È morto ‘Patenta’, aveva 90 anni. La sua porchetta diventata leggenda. E consacrò anche la Maxitavolata

Un simbolo cittadino, legato al basket fin dagli ’50. Andare da lui era una tappa obbligatoria

È morto ‘Patenta’, aveva 90 anni. La sua porchetta diventata leggenda. E consacrò anche la Maxitavolata

È morto ‘Patenta’, aveva 90 anni. La sua porchetta diventata leggenda. E consacrò anche la Maxitavolata

Aveva festeggiato i suoi novant’anni in agosto, gli acciacchi avevano sempre sbattuto contro quella roccia antica che era lui, nel fisico e nella mentalità forte e tenace di altri tempi. Il signor Luigi Pieri se n’è andato ieri mattina, la malattia se l’è preso nella residenza di Galantara dov’era ultimamente ricoverato. Sembrerebbe il triste e affettuoso addio ad un qualunque vecchio e stimato signore se non fosse che quel signor Pieri è in realtà "Gigi di Patenta", o meglio ancora, "Patenta" e basta. Come spiegare al volgo chi è "Patenta" e chi è Gigi? Meglio dirlo in modo indiscutibile: se non sapete dov’è "Patenta" e se non siete stati almeno una volta da lui, seduti sui suoi tavoli dentro o all’aperto, è dura che possiate convincerci di essere di Pesaro. Potete semmai stupirvi della sequenza di P: Pieri, Patenta, Porchetta, Pesaro. Perché "Patenta" non è un soprannome ma un eponimo: si dice "da Patenta" e anche, in dialetto, "la strèda de Patenta", che sarebbe via Risara, dall’azienda Scavolini a Montelabbate. Da quando esiste "Patenta"? Secondo la leggenda da sempre, per la storia dai primi del Novecento. Arrivò lì con la sua rivendita un tale Pieri che veniva da una famiglia di Talacchio insignita a suo tempo dal ducato di Urbino di un diploma per la sua prolificità. Quel diploma divenne il soprannome della discendenza, come "Patente" e infine i "Patenta" di oggi: il padre Gigi, la madre, indimenticata Rosella, i figli Monica, Fabiola, Massimo.

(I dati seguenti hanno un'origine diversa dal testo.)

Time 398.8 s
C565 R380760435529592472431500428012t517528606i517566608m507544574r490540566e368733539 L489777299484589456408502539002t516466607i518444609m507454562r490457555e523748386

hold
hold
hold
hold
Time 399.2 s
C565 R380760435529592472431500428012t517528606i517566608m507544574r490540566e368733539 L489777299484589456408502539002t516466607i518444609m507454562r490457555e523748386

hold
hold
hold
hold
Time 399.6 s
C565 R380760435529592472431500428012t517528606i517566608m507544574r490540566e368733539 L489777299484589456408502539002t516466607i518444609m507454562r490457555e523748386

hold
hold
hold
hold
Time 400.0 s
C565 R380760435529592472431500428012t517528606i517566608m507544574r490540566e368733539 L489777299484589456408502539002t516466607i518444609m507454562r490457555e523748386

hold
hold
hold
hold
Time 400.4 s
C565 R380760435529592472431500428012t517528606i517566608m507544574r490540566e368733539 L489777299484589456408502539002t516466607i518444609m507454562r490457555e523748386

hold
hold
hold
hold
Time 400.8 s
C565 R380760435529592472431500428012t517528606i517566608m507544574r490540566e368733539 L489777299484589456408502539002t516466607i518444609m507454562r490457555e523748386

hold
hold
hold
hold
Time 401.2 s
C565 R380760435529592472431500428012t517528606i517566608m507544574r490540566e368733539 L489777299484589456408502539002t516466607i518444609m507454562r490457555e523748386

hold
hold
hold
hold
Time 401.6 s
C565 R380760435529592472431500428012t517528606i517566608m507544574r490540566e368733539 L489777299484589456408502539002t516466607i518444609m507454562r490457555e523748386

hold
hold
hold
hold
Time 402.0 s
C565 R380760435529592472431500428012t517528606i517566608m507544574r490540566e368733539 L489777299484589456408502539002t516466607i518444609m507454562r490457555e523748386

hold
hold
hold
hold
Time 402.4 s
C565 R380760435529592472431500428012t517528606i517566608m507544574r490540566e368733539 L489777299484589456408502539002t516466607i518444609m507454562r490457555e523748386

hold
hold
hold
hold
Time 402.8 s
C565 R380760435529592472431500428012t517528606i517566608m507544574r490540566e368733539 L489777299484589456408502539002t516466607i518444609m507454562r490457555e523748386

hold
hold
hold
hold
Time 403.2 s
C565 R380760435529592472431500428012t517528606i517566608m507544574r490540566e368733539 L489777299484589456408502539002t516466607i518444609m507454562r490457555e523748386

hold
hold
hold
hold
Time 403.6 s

La Camera di Commercio direbbe che "Patenta" è un esercizio di generi alimentari. Che sarebbe come dire che gli Uffizi sono delle stanze con qualche quadro appeso ai muri.

Cestisticamente parlando "Patenta" era già dagli anni Cinquanta la "dogana" per i giocatori stranieri in arrivo a Pesaro: nel 1957 il greco Phedon Matheu al secondo bicchiere di rosso versatogli da "Aido" Fava intonava "L’aurora di bianco vestita...", nel 1958 l’americano Innis affermava in dialetto pesarese che la porchetta di Gigi era meglio del tacchino americano del Giorno del Ringraziamento. Come i profeti antichi, sulla porchetta Gigi poteva dire a tutti: "Quando io la facevo, voi ancora dovevate ammazzare il maiale". Senza contare gli affettati, i formaggi, il pane e anche le prime salsicce venute al mondo alla fine della guerra con un macchinario che lui si era procurato nel campo dei soldati canadesi che assalivano la Linea Gotica nel 1944. I suoi piatti furono l’asse portante della Maxitavolata del maggio 1988, la gran festa del primo scudetto del basket cittadino. Cultore della nobiltà della terra, re e regina, con sua moglie Rosetta, della frescura ombrosa del loro locale che sapeva di campagna. Oggi pomeriggio alle 18 recita del rosario, domani alle 15 esequie e funerale, tutto nella chiesa di Villa Ceccolini. Lassù, dalle parti di "Patenta".